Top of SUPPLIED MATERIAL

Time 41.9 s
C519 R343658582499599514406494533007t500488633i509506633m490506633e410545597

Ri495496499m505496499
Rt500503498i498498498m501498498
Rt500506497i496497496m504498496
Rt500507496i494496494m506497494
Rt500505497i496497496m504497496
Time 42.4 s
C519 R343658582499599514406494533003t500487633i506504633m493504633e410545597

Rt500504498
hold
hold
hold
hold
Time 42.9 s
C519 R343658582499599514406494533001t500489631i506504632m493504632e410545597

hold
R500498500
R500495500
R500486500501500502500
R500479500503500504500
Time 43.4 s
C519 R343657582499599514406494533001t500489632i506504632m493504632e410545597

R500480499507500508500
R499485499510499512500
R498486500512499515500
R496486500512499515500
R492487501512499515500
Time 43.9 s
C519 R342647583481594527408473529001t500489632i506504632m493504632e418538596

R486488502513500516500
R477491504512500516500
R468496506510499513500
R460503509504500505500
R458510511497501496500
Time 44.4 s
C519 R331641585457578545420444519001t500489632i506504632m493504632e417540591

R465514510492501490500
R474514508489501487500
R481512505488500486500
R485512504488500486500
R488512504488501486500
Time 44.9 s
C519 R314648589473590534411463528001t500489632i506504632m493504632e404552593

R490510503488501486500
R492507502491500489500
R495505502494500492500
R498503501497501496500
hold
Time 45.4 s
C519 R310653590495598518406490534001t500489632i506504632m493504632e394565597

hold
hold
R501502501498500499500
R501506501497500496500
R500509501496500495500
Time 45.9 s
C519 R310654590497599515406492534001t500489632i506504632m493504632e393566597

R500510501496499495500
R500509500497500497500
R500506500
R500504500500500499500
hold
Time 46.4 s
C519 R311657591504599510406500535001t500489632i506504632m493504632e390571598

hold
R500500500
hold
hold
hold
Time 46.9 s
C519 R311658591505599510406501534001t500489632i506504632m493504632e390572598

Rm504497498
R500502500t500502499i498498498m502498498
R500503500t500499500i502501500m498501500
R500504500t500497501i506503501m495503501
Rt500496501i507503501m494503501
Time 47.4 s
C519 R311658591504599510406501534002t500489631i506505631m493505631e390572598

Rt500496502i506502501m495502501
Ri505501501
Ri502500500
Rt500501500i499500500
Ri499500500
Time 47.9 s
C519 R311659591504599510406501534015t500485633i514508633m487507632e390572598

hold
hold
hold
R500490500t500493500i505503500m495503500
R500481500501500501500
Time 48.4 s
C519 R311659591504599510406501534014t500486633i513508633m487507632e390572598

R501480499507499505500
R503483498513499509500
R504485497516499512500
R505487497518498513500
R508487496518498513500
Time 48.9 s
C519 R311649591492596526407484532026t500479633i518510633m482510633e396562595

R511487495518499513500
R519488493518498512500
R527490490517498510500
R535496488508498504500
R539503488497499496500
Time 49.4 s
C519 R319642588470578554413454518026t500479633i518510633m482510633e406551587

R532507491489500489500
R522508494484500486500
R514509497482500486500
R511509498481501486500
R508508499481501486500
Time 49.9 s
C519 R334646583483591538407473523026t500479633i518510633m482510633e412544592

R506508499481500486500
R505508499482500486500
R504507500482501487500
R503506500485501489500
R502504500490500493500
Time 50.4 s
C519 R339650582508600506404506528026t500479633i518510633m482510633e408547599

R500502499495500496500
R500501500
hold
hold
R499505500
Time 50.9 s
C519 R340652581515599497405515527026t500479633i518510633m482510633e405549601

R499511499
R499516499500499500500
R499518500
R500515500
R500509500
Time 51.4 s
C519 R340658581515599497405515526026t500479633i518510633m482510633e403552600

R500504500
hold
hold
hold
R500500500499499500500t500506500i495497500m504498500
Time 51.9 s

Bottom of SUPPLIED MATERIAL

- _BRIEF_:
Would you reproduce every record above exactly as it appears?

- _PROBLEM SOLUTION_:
Time 41.9 s
C519 R343658582499599514406494533007t500488633i509506633m490506633e410545597

Ri495496499m505496499
Rt500503498i498498498m501498498
Rt500506497i496497496m504498496
Rt500507496i494496494m506497494
Rt500505497i496497496m504497496
Time 42.4 s
C519 R343658582499599514406494533003t500487633i506504633m493504633e410545597

Rt500504498
hold
hold
hold
hold
Time 42.9 s
C519 R343658582499599514406494533001t500489631i506504632m493504632e410545597

hold
R500498500
R500495500
R500486500501500502500
R500479500503500504500
Time 43.4 s
C519 R343657582499599514406494533001t500489632i506504632m493504632e410545597

R500480499507500508500
R499485499510499512500
R498486500512499515500
R496486500512499515500
R492487501512499515500
Time 43.9 s
C519 R342647583481594527408473529001t500489632i506504632m493504632e418538596

R486488502513500516500
R477491504512500516500
R468496506510499513500
R460503509504500505500
R458510511497501496500
Time 44.4 s
C519 R331641585457578545420444519001t500489632i506504632m493504632e417540591

R465514510492501490500
R474514508489501487500
R481512505488500486500
R485512504488500486500
R488512504488501486500
Time 44.9 s
C519 R314648589473590534411463528001t500489632i506504632m493504632e404552593

R490510503488501486500
R492507502491500489500
R495505502494500492500
R498503501497501496500
hold
Time 45.4 s
C519 R310653590495598518406490534001t500489632i506504632m493504632e394565597

hold
hold
R501502501498500499500
R501506501497500496500
R500509501496500495500
Time 45.9 s
C519 R310654590497599515406492534001t500489632i506504632m493504632e393566597

R500510501496499495500
R500509500497500497500
R500506500
R500504500500500499500
hold
Time 46.4 s
C519 R311657591504599510406500535001t500489632i506504632m493504632e390571598

hold
R500500500
hold
hold
hold
Time 46.9 s
C519 R311658591505599510406501534001t500489632i506504632m493504632e390572598

Rm504497498
R500502500t500502499i498498498m502498498
R500503500t500499500i502501500m498501500
R500504500t500497501i506503501m495503501
Rt500496501i507503501m494503501
Time 47.4 s
C519 R311658591504599510406501534002t500489631i506505631m493505631e390572598

Rt500496502i506502501m495502501
Ri505501501
Ri502500500
Rt500501500i499500500
Ri499500500
Time 47.9 s
C519 R311659591504599510406501534015t500485633i514508633m487507632e390572598

hold
hold
hold
R500490500t500493500i505503500m495503500
R500481500501500501500
Time 48.4 s
C519 R311659591504599510406501534014t500486633i513508633m487507632e390572598

R501480499507499505500
R503483498513499509500
R504485497516499512500
R505487497518498513500
R508487496518498513500
Time 48.9 s
C519 R311649591492596526407484532026t500479633i518510633m482510633e396562595

R511487495518499513500
R519488493518498512500
R527490490517498510500
R535496488508498504500
R539503488497499496500
Time 49.4 s
C519 R319642588470578554413454518026t500479633i518510633m482510633e406551587

R532507491489500489500
R522508494484500486500
R514509497482500486500
R511509498481501486500
R508508499481501486500
Time 49.9 s
C519 R334646583483591538407473523026t500479633i518510633m482510633e412544592

R506508499481500486500
R505508499482500486500
R504507500482501487500
R503506500485501489500
R502504500490500493500
Time 50.4 s
C519 R339650582508600506404506528026t500479633i518510633m482510633e408547599

R500502499495500496500
R500501500
hold
hold
R499505500
Time 50.9 s
C519 R340652581515599497405515527026t500479633i518510633m482510633e405549601

R499511499
R499516499500499500500
R499518500
R500515500
R500509500
Time 51.4 s
C519 R340658581515599497405515526026t500479633i518510633m482510633e403552600

R500504500
hold
hold
hold
R500500500499499500500t500506500i495497500m504498500
Time 51.9 s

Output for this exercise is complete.